Историческая же часть Константиновска — его центр и даже отдаленные улицы — настоящий архитектурный заповедник, ошеломляюще богатый, интересный и подчас своеобразный. Странно, что об этом никто еще не писал... Такой целостной эффектной застройки конца XIX — начала XX века у нас на Дону, кроме как в Ростове, Таганроге, Новочеркасске, больше не встретить... Константиновску повезло: в Великую Отечественную он почти не пострадал, и что интересно, назначение многих его административных зданий по сути не изменилось: полицейское управление зовется теперь милицией, Общество взаимного кредита — агропромбанком, казначейство -Сбербанком, почта — она и есть почта, Станичное правление — остается станичным правлением (но скоро освободит место музею, без которого, как ни странно, город жил до сих пор)... Среди купеческих особняков особо выделяются дом Сивякова и дом Плотникова — прекрасные образцы русского ровинциального модерна. А сколько металлических навесов над крылечками; и на каждом дата: 1899, 1907, 1913... Есть и сугубо местная мода: сандрики (дужки-козырьки над окнами) соединены друг с другом кирпичным пояском, и его зубчики, таким образом, тянутся на всю длину фасада, будто крепко прошитая строчка, отчего дом выглядит одновременно и солиднее, и веселее.
Открытия в Константиновске поджидают на любой улице... Хотя, если спросить любящих историю горожан, какие здания тут заслуживают особого внимания, они скажут: дом, где жил знаменитый генерал П. Н. Краснов, и дом, где жил известный драматург К. А. Тренев, да еще бывшие парамоновские склады, что на самом берегу Дона (предприимчивый ростовский купец и здесь оставил свой след!)
...К началу века в станице Константиновской было три церкви, и все они стояли на одной улице: первая, самая старшая по возрасту церковь, что при Тюремном замке — у ее начала, вторая — посредине, третья, младшая — в конце.

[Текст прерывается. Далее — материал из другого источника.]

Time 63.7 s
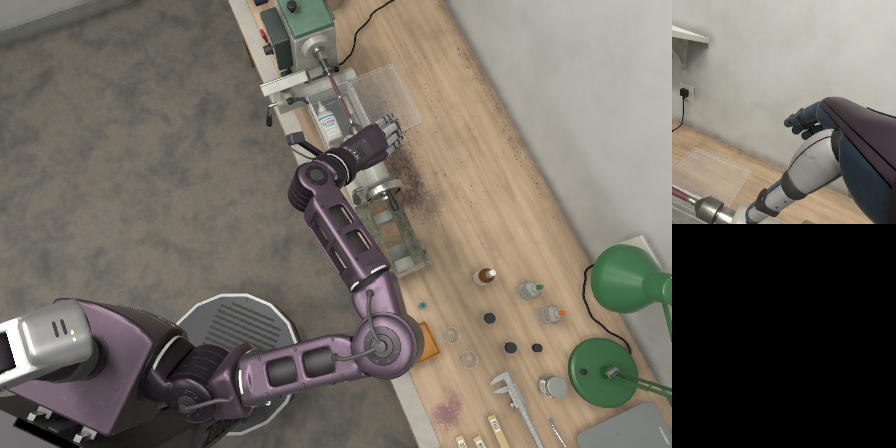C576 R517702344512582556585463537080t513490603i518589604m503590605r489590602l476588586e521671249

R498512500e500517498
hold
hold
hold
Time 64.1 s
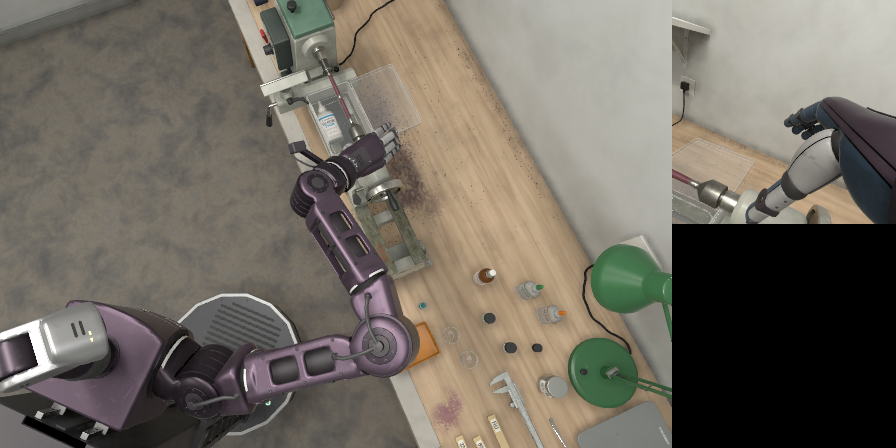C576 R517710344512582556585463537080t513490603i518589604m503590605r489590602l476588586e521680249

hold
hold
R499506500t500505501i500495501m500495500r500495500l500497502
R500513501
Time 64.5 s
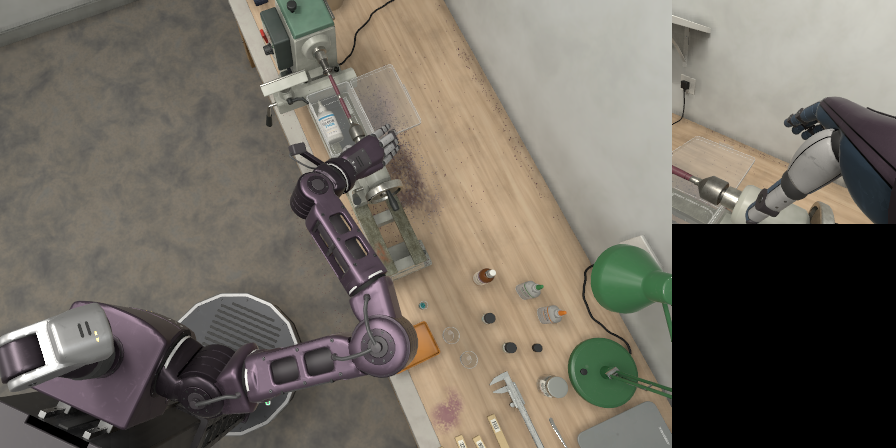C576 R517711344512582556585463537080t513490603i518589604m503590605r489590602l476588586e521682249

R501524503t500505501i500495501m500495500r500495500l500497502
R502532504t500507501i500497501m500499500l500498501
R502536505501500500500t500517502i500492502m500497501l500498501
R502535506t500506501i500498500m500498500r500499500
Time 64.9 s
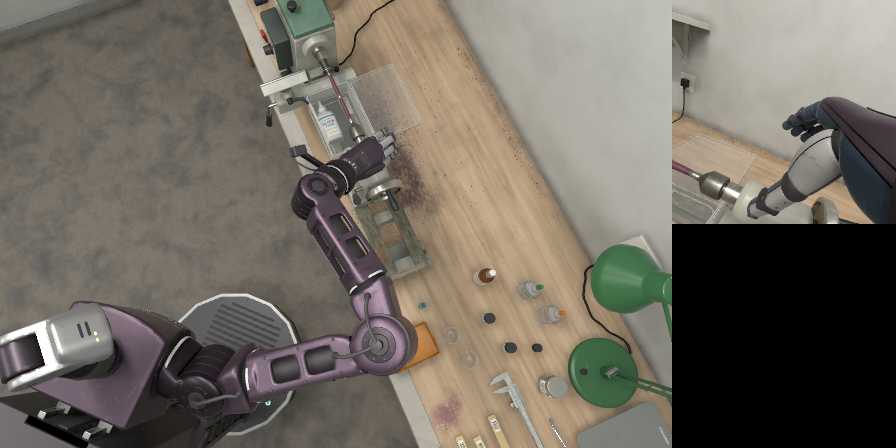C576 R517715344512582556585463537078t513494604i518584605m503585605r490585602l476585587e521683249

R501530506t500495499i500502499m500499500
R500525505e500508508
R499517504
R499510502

Улицу звали Архангельской — по средней, Михайло-Архангельской церкви (потом, в 1897 году, на ее месте встала Никольская, из местного кирпича, в модном тогда русско-византийском духе. Ее взорвали в 1963-м; Дом культуры, поставленный взамен, увы, далеко не улучшил облика города).
Если от Дома культуры спуститься к судоремонтным мастерским, то можно увидеть самую давнюю константиновскую старину — бывший Тюремный замок на 60 арестантов, построенный на войсковые деньги в 1861 году. Лучше всего сохранился Свято-Преображенский храм (в советское время — склад): удлиненный прямоугольный корпус, увенчанный двускатной крышей, большие, закругленные сверху окна с тщательной отделкой выразительных наличников, такой же закругленный сверху входной проем с деревянной дверью, пилястры «под античность», — почти классицизм, если бы не старательная, несколько утяжеленная красивость, свойственная эклектике. Над входом прибит деревянный крест: с июня 1999 года архиепископом Ростовским и Новочеркасским Пантелеймоном на службу в храм (юридически не возвращенный епархии) назначен отец Сергий. Работы предстоит много: к ремонту еще не приступали...
Сюда, к бывшей тюремной церкви, захаживают редко. Чаще идут к Покровской, которая замыкает перспективу бульвара, засаженного тополями и акациями. Покровская церковь — самая гордая, самая величественная постройка в городе. Это уже третья здесь одноименная церковь: первая сгорела в 1775 году, вторая, не насчитав и полвека, к 1907 году обветшала, -тогда и приступили к строительству нового храма, бок о бок со старым, которое длилось пять лет (в частности, силами заключенных Тюремного замка). Центральный объем по-настоящему красив: он напоминает огромную беседку под крышей-зонтиком, с тремя окошками на каждую сторону, с пятью главками — одна посредине и четыре по углам (к слову сказать, есть у этой церкви двойники: в селе Сандата Сальского района и в хуторе Чекалов Морозовского). Колокольня, в одной связи с церковью, равна по высоте центральному куполу; но на колокольне, кажется, вдохновение архитектора П. С. Студеникина (приглашенного из Новочеркасска) иссякло: она получилась вымученной, тяжеловесной, равнодушной.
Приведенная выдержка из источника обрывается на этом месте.